Disability is just part of the world. Some people can’t walk, and no people can fly. So we make wheelchairs, and we make airplanes. Feeding tubes, text-to-speech-software, visual schedules, braille, ramps, and reading lessons are tools, not tragedies. Some people need some things to learn, and some people need other things. One question worth asking yourself: What would the meeting look like (or the report say) if the system saw difference as normal?

 3. THE SYSTEM IS RIDICULOUS.

Absolutely no one would look good if someone made an out-of-context list of all of their purported flaws. The stigmatizing, deficit-based language only seems reasonable because so many people treat it as reasonable. To show yourself the absurdity, try using that kind of language to describe a fictional character, Abraham Lincoln, or the evaluator who handed you that report. Try to remember, “My child is not the problem.
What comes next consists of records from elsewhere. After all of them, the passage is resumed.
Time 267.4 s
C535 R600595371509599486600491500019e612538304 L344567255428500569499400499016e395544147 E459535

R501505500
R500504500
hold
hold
The system is the problem. Education for kids with disabilities should just be education, not an insult.”

4. CLAIM SPACE IN YOUR LIVES FOR THINGS OTHER THAN THERAPIES.

There can be a lot of pressure to turn every aspect of family life into a therapy session. Attempts to overcome disability can easily expand to fill all available space. Try to claim some space for fun. Spend time with your child with no therapeutic agenda whatsoever.

5. YOU’RE NOT IN THIS ALONE.

Mainstream culture still has not made much room for disability. Having a disability or parenting a disabled child can be very isolating. When people keep telling you that there is something wrong with you and your child, it’s hard not to feel ashamed. The best antidote to isolation is community, and the best antidote to shame is pride. You can’t always change the whole world, but you can connect with others and change part of it. Seeing people like your child living their lives and being treated with respect can undo a lot of damage.